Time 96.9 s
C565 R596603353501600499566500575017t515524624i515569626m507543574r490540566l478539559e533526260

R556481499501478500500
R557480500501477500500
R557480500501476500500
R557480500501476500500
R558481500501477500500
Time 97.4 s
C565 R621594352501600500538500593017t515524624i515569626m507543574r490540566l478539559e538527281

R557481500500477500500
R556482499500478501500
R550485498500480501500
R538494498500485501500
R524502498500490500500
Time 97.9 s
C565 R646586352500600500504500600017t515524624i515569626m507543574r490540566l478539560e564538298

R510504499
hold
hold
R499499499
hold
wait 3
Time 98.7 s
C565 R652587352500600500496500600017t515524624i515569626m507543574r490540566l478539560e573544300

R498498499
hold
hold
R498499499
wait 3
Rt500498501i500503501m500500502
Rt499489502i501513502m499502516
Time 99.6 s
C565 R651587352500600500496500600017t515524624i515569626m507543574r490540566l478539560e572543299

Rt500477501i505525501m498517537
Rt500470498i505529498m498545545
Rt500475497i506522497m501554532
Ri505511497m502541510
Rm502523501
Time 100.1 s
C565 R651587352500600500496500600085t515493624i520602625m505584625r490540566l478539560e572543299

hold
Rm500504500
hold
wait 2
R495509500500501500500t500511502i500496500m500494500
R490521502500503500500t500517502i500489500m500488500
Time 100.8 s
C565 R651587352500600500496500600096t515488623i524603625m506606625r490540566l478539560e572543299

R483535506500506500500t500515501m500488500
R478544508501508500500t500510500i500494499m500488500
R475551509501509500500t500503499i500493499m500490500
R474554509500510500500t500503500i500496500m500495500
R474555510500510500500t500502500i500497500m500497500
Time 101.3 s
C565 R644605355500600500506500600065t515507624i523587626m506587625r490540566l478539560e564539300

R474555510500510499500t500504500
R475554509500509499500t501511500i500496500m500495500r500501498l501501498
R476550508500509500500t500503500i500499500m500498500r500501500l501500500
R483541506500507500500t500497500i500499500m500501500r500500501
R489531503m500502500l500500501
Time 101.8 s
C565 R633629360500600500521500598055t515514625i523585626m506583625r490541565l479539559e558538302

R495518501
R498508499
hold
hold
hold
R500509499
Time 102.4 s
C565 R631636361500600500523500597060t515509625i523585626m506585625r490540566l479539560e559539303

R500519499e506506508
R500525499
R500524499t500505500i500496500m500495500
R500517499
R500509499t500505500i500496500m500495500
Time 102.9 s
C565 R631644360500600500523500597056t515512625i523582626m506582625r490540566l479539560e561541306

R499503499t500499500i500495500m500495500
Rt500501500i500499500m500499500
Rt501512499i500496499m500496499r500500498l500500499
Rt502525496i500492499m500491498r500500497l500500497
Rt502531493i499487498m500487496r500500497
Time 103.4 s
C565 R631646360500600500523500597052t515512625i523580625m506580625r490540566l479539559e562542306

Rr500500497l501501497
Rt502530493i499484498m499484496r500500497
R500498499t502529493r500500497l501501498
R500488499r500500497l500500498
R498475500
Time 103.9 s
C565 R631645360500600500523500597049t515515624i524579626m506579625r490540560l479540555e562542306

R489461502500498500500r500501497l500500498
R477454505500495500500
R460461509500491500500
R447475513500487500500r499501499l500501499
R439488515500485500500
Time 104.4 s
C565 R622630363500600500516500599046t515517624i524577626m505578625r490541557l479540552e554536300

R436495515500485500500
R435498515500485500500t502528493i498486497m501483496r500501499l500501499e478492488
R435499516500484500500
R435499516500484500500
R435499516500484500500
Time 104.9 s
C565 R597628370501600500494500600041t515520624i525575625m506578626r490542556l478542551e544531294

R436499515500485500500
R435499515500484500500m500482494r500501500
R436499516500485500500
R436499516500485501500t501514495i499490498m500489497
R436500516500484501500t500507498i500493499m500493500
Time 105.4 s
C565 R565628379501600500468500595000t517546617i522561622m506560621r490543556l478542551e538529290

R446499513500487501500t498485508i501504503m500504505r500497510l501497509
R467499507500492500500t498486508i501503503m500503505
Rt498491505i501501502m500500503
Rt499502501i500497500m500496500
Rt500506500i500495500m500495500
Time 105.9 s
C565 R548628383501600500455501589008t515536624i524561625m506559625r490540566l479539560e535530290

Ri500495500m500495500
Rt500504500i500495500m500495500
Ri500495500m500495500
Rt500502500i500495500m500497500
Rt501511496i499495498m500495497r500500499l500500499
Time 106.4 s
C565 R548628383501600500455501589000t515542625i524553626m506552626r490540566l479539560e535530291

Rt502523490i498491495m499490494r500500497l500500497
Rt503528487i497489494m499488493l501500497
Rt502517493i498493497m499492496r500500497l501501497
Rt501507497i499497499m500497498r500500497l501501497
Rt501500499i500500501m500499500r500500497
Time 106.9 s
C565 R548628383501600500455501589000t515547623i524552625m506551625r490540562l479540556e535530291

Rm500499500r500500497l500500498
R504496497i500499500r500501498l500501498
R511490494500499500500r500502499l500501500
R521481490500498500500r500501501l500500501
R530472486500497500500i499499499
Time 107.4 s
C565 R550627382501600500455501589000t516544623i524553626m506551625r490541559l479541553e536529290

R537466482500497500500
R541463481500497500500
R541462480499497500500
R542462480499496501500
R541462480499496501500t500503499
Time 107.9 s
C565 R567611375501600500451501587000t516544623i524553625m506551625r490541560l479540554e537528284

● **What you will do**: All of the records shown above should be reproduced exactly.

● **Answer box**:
Time 96.9 s
C565 R596603353501600499566500575017t515524624i515569626m507543574r490540566l478539559e533526260

R556481499501478500500
R557480500501477500500
R557480500501476500500
R557480500501476500500
R558481500501477500500
Time 97.4 s
C565 R621594352501600500538500593017t515524624i515569626m507543574r490540566l478539559e538527281

R557481500500477500500
R556482499500478501500
R550485498500480501500
R538494498500485501500
R524502498500490500500
Time 97.9 s
C565 R646586352500600500504500600017t515524624i515569626m507543574r490540566l478539560e564538298

R510504499
hold
hold
R499499499
hold
wait 3
Time 98.7 s
C565 R652587352500600500496500600017t515524624i515569626m507543574r490540566l478539560e573544300

R498498499
hold
hold
R498499499
wait 3
Rt500498501i500503501m500500502
Rt499489502i501513502m499502516
Time 99.6 s
C565 R651587352500600500496500600017t515524624i515569626m507543574r490540566l478539560e572543299

Rt500477501i505525501m498517537
Rt500470498i505529498m498545545
Rt500475497i506522497m501554532
Ri505511497m502541510
Rm502523501
Time 100.1 s
C565 R651587352500600500496500600085t515493624i520602625m505584625r490540566l478539560e572543299

hold
Rm500504500
hold
wait 2
R495509500500501500500t500511502i500496500m500494500
R490521502500503500500t500517502i500489500m500488500
Time 100.8 s
C565 R651587352500600500496500600096t515488623i524603625m506606625r490540566l478539560e572543299

R483535506500506500500t500515501m500488500
R478544508501508500500t500510500i500494499m500488500
R475551509501509500500t500503499i500493499m500490500
R474554509500510500500t500503500i500496500m500495500
R474555510500510500500t500502500i500497500m500497500
Time 101.3 s
C565 R644605355500600500506500600065t515507624i523587626m506587625r490540566l478539560e564539300

R474555510500510499500t500504500
R475554509500509499500t501511500i500496500m500495500r500501498l501501498
R476550508500509500500t500503500i500499500m500498500r500501500l501500500
R483541506500507500500t500497500i500499500m500501500r500500501
R489531503m500502500l500500501
Time 101.8 s
C565 R633629360500600500521500598055t515514625i523585626m506583625r490541565l479539559e558538302

R495518501
R498508499
hold
hold
hold
R500509499
Time 102.4 s
C565 R631636361500600500523500597060t515509625i523585626m506585625r490540566l479539560e559539303

R500519499e506506508
R500525499
R500524499t500505500i500496500m500495500
R500517499
R500509499t500505500i500496500m500495500
Time 102.9 s
C565 R631644360500600500523500597056t515512625i523582626m506582625r490540566l479539560e561541306

R499503499t500499500i500495500m500495500
Rt500501500i500499500m500499500
Rt501512499i500496499m500496499r500500498l500500499
Rt502525496i500492499m500491498r500500497l500500497
Rt502531493i499487498m500487496r500500497
Time 103.4 s
C565 R631646360500600500523500597052t515512625i523580625m506580625r490540566l479539559e562542306

Rr500500497l501501497
Rt502530493i499484498m499484496r500500497
R500498499t502529493r500500497l501501498
R500488499r500500497l500500498
R498475500
Time 103.9 s
C565 R631645360500600500523500597049t515515624i524579626m506579625r490540560l479540555e562542306

R489461502500498500500r500501497l500500498
R477454505500495500500
R460461509500491500500
R447475513500487500500r499501499l500501499
R439488515500485500500
Time 104.4 s
C565 R622630363500600500516500599046t515517624i524577626m505578625r490541557l479540552e554536300

R436495515500485500500
R435498515500485500500t502528493i498486497m501483496r500501499l500501499e478492488
R435499516500484500500
R435499516500484500500
R435499516500484500500
Time 104.9 s
C565 R597628370501600500494500600041t515520624i525575625m506578626r490542556l478542551e544531294

R436499515500485500500
R435499515500484500500m500482494r500501500
R436499516500485500500
R436499516500485501500t501514495i499490498m500489497
R436500516500484501500t500507498i500493499m500493500
Time 105.4 s
C565 R565628379501600500468500595000t517546617i522561622m506560621r490543556l478542551e538529290

R446499513500487501500t498485508i501504503m500504505r500497510l501497509
R467499507500492500500t498486508i501503503m500503505
Rt498491505i501501502m500500503
Rt499502501i500497500m500496500
Rt500506500i500495500m500495500
Time 105.9 s
C565 R548628383501600500455501589008t515536624i524561625m506559625r490540566l479539560e535530290

Ri500495500m500495500
Rt500504500i500495500m500495500
Ri500495500m500495500
Rt500502500i500495500m500497500
Rt501511496i499495498m500495497r500500499l500500499
Time 106.4 s
C565 R548628383501600500455501589000t515542625i524553626m506552626r490540566l479539560e535530291

Rt502523490i498491495m499490494r500500497l500500497
Rt503528487i497489494m499488493l501500497
Rt502517493i498493497m499492496r500500497l501501497
Rt501507497i499497499m500497498r500500497l501501497
Rt501500499i500500501m500499500r500500497
Time 106.9 s
C565 R548628383501600500455501589000t515547623i524552625m506551625r490540562l479540556e535530291

Rm500499500r500500497l500500498
R504496497i500499500r500501498l500501498
R511490494500499500500r500502499l500501500
R521481490500498500500r500501501l500500501
R530472486500497500500i499499499
Time 107.4 s
C565 R550627382501600500455501589000t516544623i524553626m506551625r490541559l479541553e536529290

R537466482500497500500
R541463481500497500500
R541462480499497500500
R542462480499496501500
R541462480499496501500t500503499
Time 107.9 s
C565 R567611375501600500451501587000t516544623i524553625m506551625r490541560l479540554e537528284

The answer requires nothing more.